Addition of data ran with other than Gromacs codes

ohsOllila commented 3 years ago

AddData.py already contains the dictionaries also for other than Gromacs simulations. However, the code probably does not fully work with those. This should be fixed at least for OpenMM and Amber data that we already have in Zenodo.

batukav commented 3 years ago

Hello,

I can help with implementing OpenMM and possibly for Amber data.

I think in the long run it would be very helpful for us to create a separate Python library that contains all the functions we are using, both for building and analyzing the data bank, and rewriting the AddData.py to use these functions. For instance, the analysis available in AddData.py around the lines 800 and afterwards won't be possible with OpenMM and Amber files as there is no tpr file from them.

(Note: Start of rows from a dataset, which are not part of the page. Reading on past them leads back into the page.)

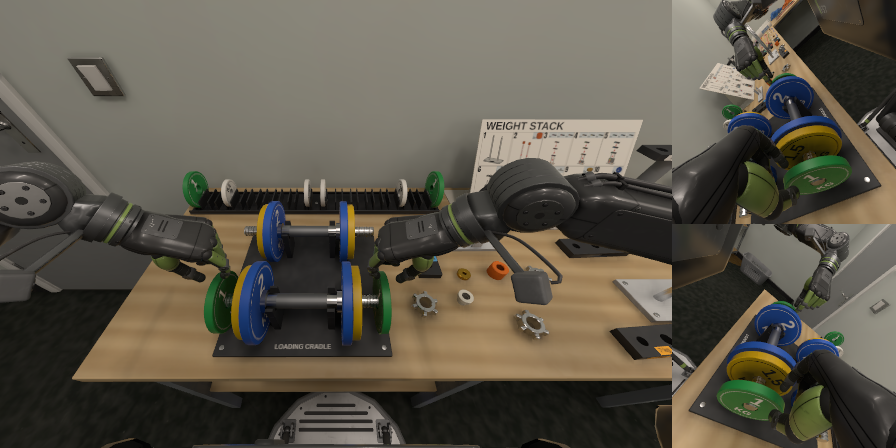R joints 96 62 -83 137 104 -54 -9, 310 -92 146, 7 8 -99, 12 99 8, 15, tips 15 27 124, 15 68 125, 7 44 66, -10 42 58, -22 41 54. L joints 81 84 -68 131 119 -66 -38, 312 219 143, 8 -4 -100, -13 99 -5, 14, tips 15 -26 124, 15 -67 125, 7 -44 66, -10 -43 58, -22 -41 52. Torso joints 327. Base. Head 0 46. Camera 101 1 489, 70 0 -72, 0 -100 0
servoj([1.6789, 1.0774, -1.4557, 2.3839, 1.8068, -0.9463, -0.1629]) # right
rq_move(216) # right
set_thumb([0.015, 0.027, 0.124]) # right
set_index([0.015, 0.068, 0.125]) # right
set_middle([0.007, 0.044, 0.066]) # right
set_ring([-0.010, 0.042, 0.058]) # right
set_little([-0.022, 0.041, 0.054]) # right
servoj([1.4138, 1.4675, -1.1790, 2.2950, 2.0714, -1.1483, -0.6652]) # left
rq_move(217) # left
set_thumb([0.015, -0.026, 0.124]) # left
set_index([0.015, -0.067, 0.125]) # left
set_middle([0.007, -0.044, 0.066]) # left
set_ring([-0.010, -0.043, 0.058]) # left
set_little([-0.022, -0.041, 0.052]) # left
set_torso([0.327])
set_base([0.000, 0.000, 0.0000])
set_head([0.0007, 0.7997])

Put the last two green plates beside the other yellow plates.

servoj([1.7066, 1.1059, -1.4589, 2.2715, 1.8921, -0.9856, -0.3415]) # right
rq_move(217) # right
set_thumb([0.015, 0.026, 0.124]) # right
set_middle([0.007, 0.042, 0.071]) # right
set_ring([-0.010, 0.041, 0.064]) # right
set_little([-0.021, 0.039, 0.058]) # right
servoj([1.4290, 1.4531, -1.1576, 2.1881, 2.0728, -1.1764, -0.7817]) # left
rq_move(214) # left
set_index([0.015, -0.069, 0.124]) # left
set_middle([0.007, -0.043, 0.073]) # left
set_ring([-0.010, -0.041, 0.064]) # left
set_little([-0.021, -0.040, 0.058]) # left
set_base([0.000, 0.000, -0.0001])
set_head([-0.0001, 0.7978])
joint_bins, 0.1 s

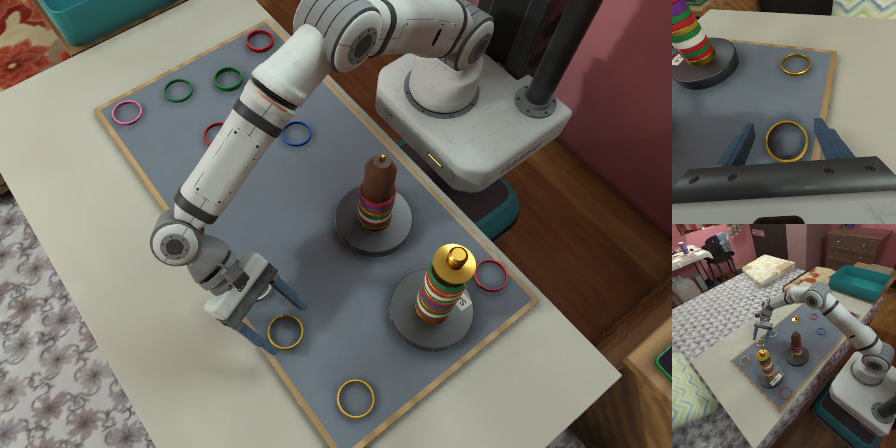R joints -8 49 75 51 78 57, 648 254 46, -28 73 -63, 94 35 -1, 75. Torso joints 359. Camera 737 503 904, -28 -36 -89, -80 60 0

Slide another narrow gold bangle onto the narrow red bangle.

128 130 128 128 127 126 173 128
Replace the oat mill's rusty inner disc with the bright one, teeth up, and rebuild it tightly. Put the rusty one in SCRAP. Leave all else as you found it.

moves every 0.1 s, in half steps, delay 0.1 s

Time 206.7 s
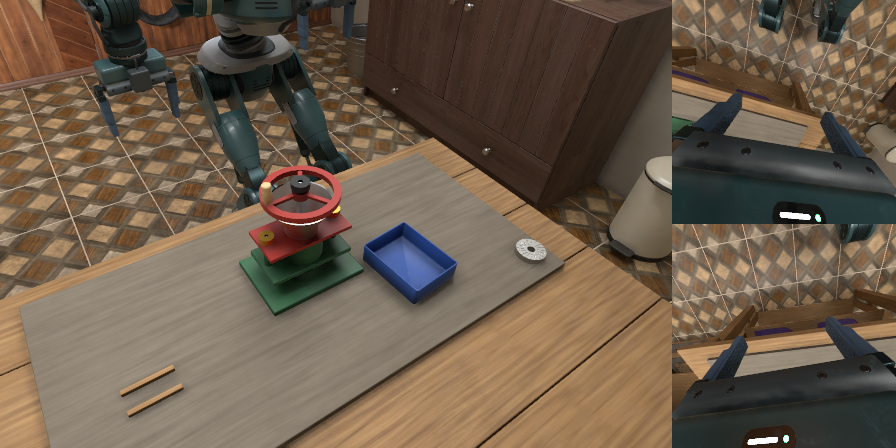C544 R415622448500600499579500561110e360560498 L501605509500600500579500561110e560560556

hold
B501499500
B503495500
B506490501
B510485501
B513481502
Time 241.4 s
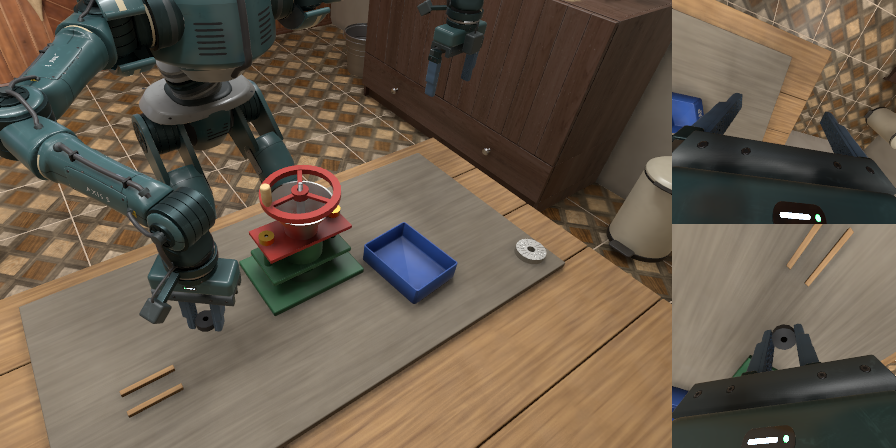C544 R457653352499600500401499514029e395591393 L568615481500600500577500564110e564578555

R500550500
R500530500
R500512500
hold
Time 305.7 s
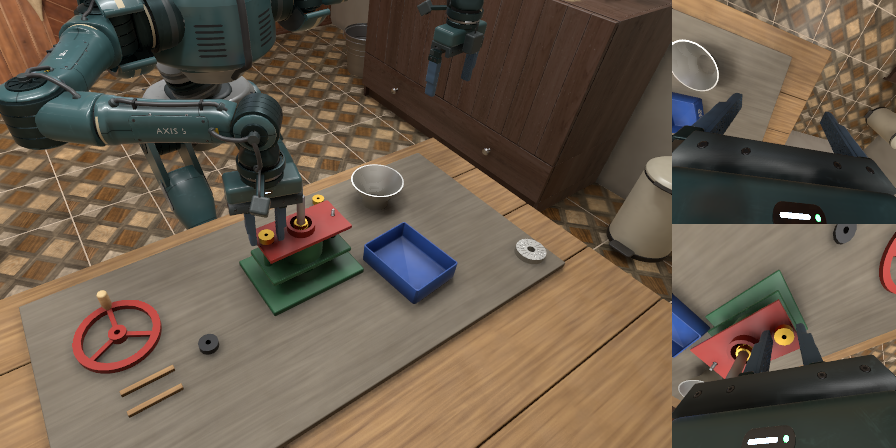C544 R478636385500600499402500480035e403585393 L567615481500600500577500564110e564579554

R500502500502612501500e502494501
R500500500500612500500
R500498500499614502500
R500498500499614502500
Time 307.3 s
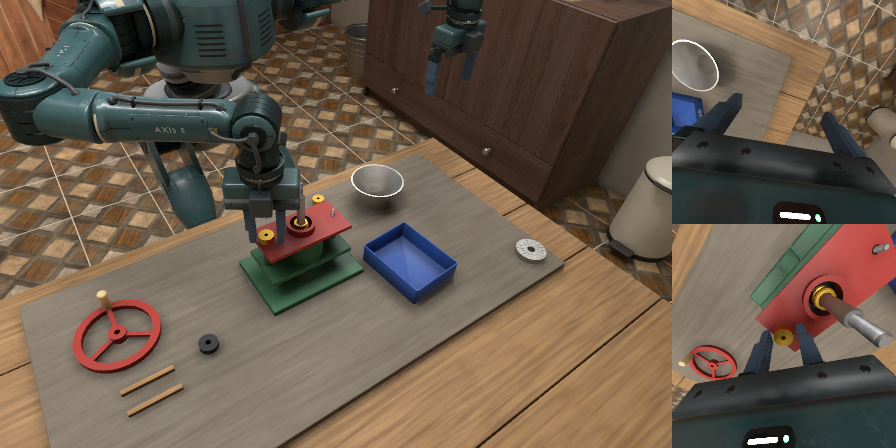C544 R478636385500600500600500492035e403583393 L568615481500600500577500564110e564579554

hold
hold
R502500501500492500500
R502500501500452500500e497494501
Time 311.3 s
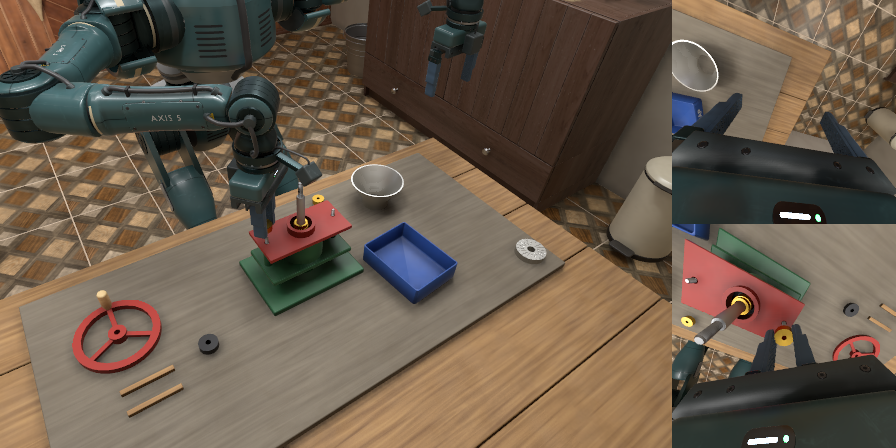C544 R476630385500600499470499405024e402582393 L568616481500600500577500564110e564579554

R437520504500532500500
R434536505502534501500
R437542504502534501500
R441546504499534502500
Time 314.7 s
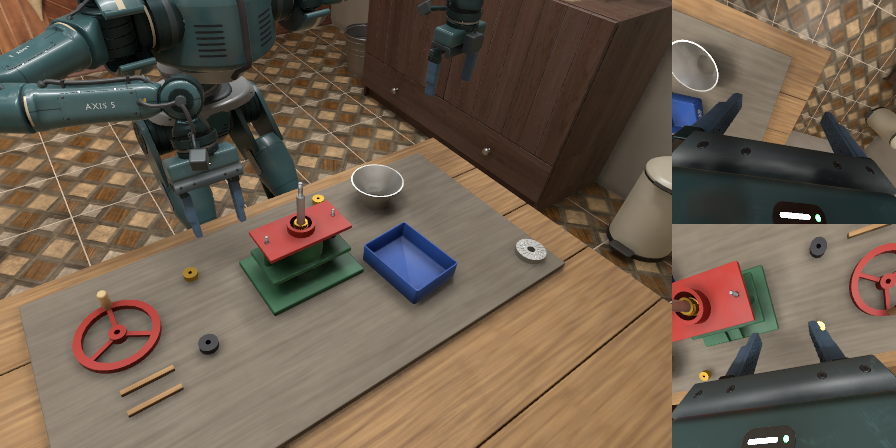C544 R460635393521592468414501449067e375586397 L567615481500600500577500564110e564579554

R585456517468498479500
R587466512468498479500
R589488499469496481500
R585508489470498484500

ohsOllila commented 3 years ago

I was looking at the AddData.py code with this issue in mind and below are my thoughts:

Because user currently fills the dictionary directly, the requested files will somewhat depend on the program used for the simulation. The instructions have to be written consistently with the content of amber_dict, namd_dict, charmm_dict, and openmm_dict. This is also related to other issue opened by @batukav https://github.com/NMRLipids/Databank/issues/10.
Calculation of number of lipids begins on line 810. Lines 812-814 are used to make gro file which is given to MDanalysis in line 845. Only lines 812-814 are program dependent here. These should be relatively easy to make for other programs.
Extracting temperature close to line 940 is completely dependent on Gromacs. This must be done separately for different programs depending on their file types, but I think that this should not be difficult.
Extraction of simulation length starting from line 952 is independent on program.
Order parameter calculation after line 1057 is independent in program. However, molecules are made whole before that between lines 1048-1053 in Gromacs dependent manner.

In conclusion, making the AddData.py to work with other programs should not be very complicated.

@batukav do you have OpenMM trajectories in Zenodo which we could start to work with?

batukav commented 3 years ago

@ohsOllila I have one pure POPE trajectory uploaded and ready for further analysis at 10.5281/zenodo.4665773.

2- There's already an implementation in MDAnalysis https://github.com/MDAnalysis/MDAnalysisCookbook/blob/master/examples/membrane-leaflets.py

Maybe this could be an easier for our purposes.

3- I can make the necessary implementation for the OpenMM.

5- To make molecules whole, we can try using MDAnalysis again. Then we can get rid of gmx tools for this point.

ohsOllila commented 3 years ago

2- I do not think that we need modifications in the part which calculates the number of lipids in leaflets. Only thing that needs to be done is to have the structure file in line 845. Where this comes from (creation or input) will be different depending on the program, but this should not be difficult.

5- If you have a good idea how to do it, it would be great.

I think that the first step would be to try to add the data you mentioned.

Only parts which do not seem completely straightforward are to decide which files are compulsory for openMM (i.e. creating the dictionary), and how molecules will be made whole (we can also request people to have molecules in whole in other than Gromacs trajectories if needed).

Do you want to try to modify the code and add the data?

batukav commented 3 years ago

5- I'll work on it.

Yes, in the following days I'll be analyzing the POPE data for the NMRLipids VI project. In the meantime I can try to figure out the compulsory files from the OpenMM data

batukav commented 3 years ago

I created "check_bond.py" that takes the trajectory, checks the bond lengths, and if a bond length is larger than 0.2 nm performs a simple wrapping using the MDAnalysis.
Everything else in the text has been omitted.